Fábio Santiago (Diaconia) em campo consorciado de algodão agroecológico com culturas alimentares. Comunidade Quilombola Lagoas, município de São Raimundo Nonato/PI.

“Tudo isso dialoga com a conservação da Caatinga. A manutenção da paisagem da Caatinga e, ao mesmo tempo, a recomposição da vegetação são estratégias fundamentais para o sequestro de carbono. Isso é explicado pela eficácia de segurar mais carbono que a Caatinga apresenta. Aliado a isso, as atividades nas UFPs estão à luz da certificação orgânica participativa, ou seja, não se pode utilizar a queimada como prática de cultivo, desmatamento, uso de produto químico sintético e uso adequado de resíduos sólidos. Essas atividades reduzem as emissões de gases de efeito estufa”, explica.

Além disso, Santiago explica que essas ações vêm contribuindo para a diversificação sustentável da renda das famílias agricultoras à luz da questão climática. “A renda vem avançando sem a necessidade de práticas que dialoguem com a derrubada da Caatinga. É a partir dessas estratégias que vamos continuar apoiando os Sistemas Participativos de Garantia (SPGs), de modo a mitigar as emissões dos gases de efeito estufa, participação e envolvimento social e acesso a mercados pelos SPGs. Ainda tem muita coisa a fazer, como possibilidade de renda para as famílias agricultoras sobre o Bioeconomia da Caatinga. Precisamos da Caatinga em pé, mantida e em processo de recuperação. Vamos focar em apoiar os SPGs nesses segmentos”, afirma.

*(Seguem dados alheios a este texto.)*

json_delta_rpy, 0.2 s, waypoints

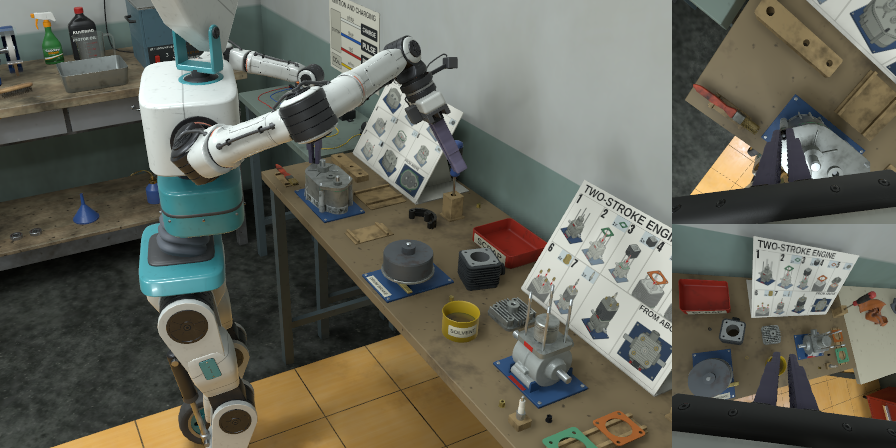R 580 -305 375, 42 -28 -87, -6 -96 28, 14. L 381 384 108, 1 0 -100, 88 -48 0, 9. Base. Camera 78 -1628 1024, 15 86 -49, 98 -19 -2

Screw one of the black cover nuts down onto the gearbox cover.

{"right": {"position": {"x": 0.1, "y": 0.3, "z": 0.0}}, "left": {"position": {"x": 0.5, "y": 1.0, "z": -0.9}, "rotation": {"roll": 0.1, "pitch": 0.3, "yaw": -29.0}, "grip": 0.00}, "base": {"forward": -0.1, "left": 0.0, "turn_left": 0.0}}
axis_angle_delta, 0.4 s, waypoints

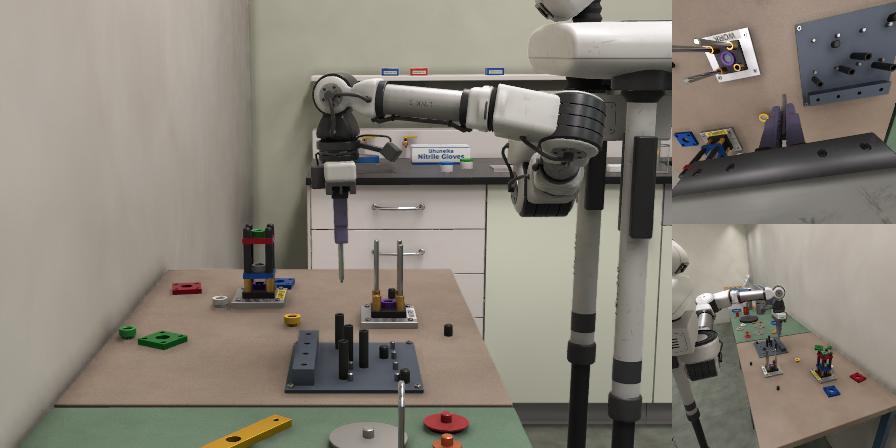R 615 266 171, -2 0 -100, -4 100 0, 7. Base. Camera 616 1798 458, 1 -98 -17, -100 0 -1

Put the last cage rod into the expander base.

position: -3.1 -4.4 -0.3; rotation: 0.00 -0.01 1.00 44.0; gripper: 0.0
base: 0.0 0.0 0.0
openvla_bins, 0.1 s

Projeto Algodão em Consórcios Agroecológicos – É uma iniciativa coordenada pela Diaconia e tem apoio financeiro da Laudes Foundation através do IDH – Sustainble Trade Initiative, da V. Fair Trade, Instituto Lojas Renner e da Deutsche Gesellschaft für Internationale Zusammenarbeit (GIZ) GmbH. No incentivo à gestão e disseminação do conhecimento, o Projeto é parceiro estratégico do FIDA/AKSAAM/UFV/IPPDS/FUNARBE e da Universidade Federal de Sergipe (UFS, Campus Sertão – Nossa Senhora da Glória/SE). Ainda é parceiro do SENAI Têxtil e Confecção da Paraíba, Projeto + Algodão – FAO/MRE-ABC/IBA/Governo do Paraguai, Programa Mundial de Alimentos (PMA) e o Projeto Algodão Agroecológico Potiguar no Rio Grande do Norte. A área de atuação é em 7 territórios e 6 estados na região semiárida do Nordeste do Brasil. Há colaboração com ONGs locais (Instituto Palmas – Alto Sertão de Alagoas, ONG Chapada – Sertão do Araripe/PE­ e Cáritas Diocesana de São Raimundo Nonato – Sertão do Piauí) para a expansão do cultivo do algodão consorciado e fortalecimento dos Organismos Participativos de Avaliação da Conformidade (OPACs) – Associações Rurais de Certificação Orgânica Participativa. No Sertão do Cariri, na Paraíba, o assessoramento técnico está sendo realizado pela Arribaçã, tendo ainda a parceria com o CEOP – Território do Curimataú/Seridó.  No Sertão do Pajeú (PE) e Sertão do Apodi (RN), a Diaconia mantém escritórios e atividades e se encarrega da implementação das ações locais do Projeto e parceria com CPT – RN.